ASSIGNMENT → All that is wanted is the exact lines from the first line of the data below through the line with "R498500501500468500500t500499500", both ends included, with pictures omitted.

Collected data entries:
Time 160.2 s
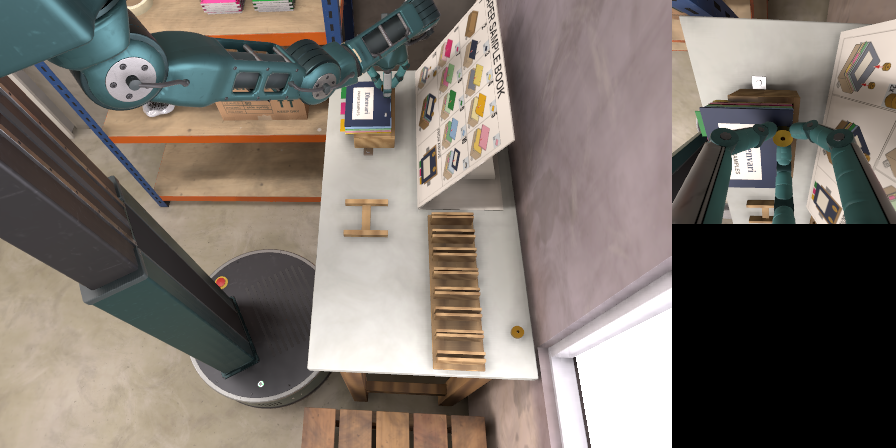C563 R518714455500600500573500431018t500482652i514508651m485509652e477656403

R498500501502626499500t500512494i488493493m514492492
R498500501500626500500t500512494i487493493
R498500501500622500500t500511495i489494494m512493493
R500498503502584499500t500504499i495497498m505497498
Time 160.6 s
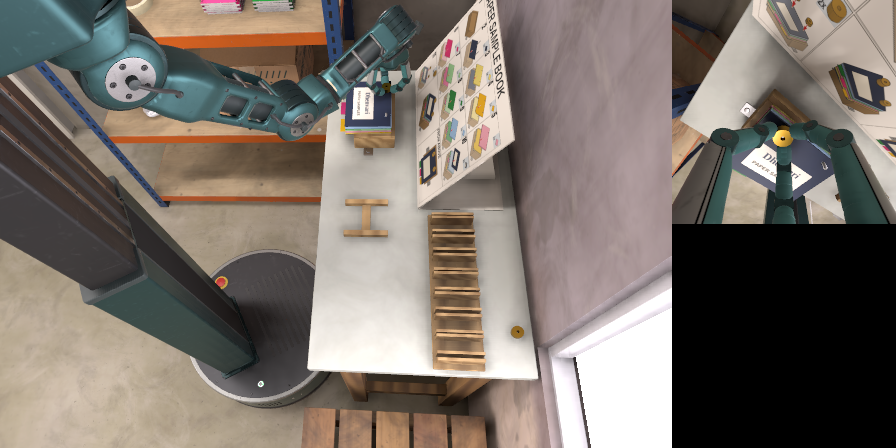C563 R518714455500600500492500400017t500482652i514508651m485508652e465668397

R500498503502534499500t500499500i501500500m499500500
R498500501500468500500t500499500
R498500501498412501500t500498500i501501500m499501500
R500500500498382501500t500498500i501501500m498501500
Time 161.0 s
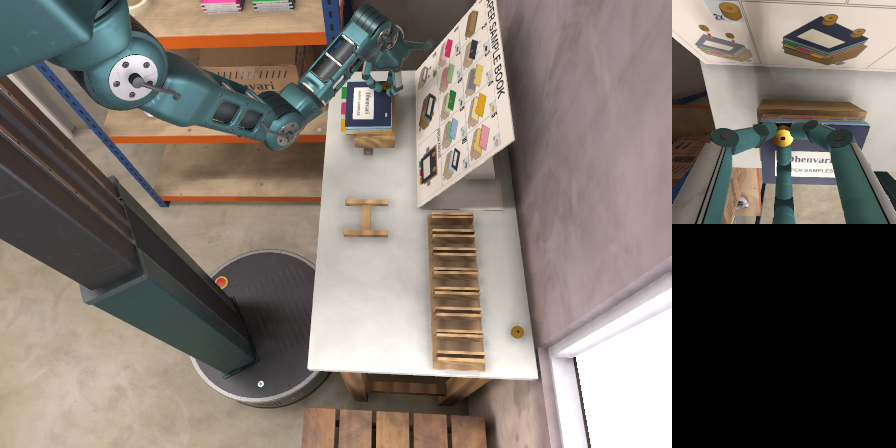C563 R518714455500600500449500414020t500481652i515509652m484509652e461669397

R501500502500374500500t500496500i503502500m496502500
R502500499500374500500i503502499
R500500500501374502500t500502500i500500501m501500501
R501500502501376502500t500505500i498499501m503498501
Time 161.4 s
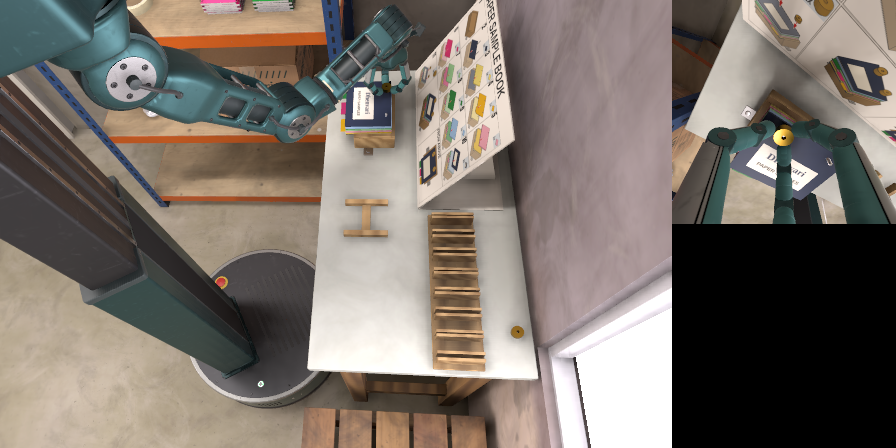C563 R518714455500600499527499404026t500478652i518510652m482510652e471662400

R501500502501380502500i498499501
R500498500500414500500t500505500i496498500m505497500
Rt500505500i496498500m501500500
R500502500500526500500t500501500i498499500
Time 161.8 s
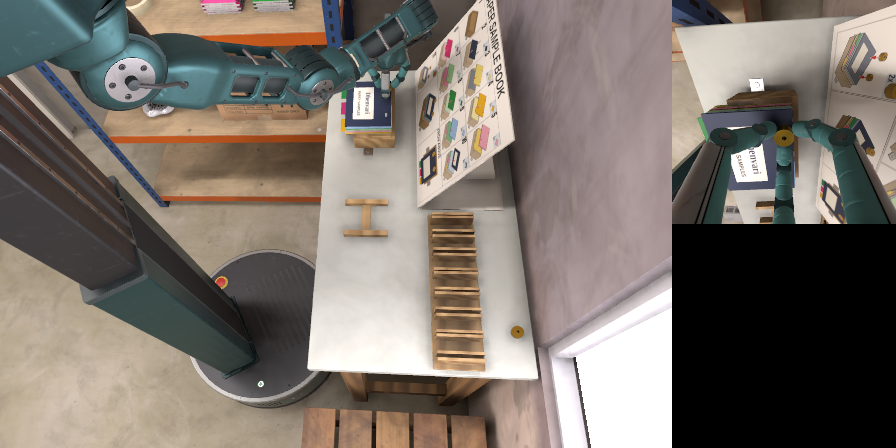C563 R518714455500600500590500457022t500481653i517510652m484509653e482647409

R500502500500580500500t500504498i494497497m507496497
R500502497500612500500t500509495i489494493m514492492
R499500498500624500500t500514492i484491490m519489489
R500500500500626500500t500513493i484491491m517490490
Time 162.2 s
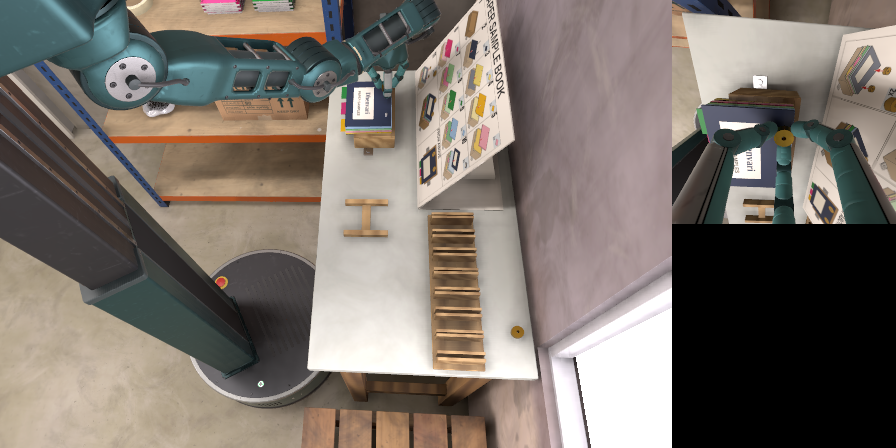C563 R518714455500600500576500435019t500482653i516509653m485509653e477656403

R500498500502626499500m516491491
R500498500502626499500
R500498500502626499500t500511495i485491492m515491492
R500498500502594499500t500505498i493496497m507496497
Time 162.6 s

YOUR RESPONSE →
Time 160.2 s
C563 R518714455500600500573500431018t500482652i514508651m485509652e477656403

R498500501502626499500t500512494i488493493m514492492
R498500501500626500500t500512494i487493493
R498500501500622500500t500511495i489494494m512493493
R500498503502584499500t500504499i495497498m505497498
Time 160.6 s
C563 R518714455500600500492500400017t500482652i514508651m485508652e465668397

R500498503502534499500t500499500i501500500m499500500
R498500501500468500500t500499500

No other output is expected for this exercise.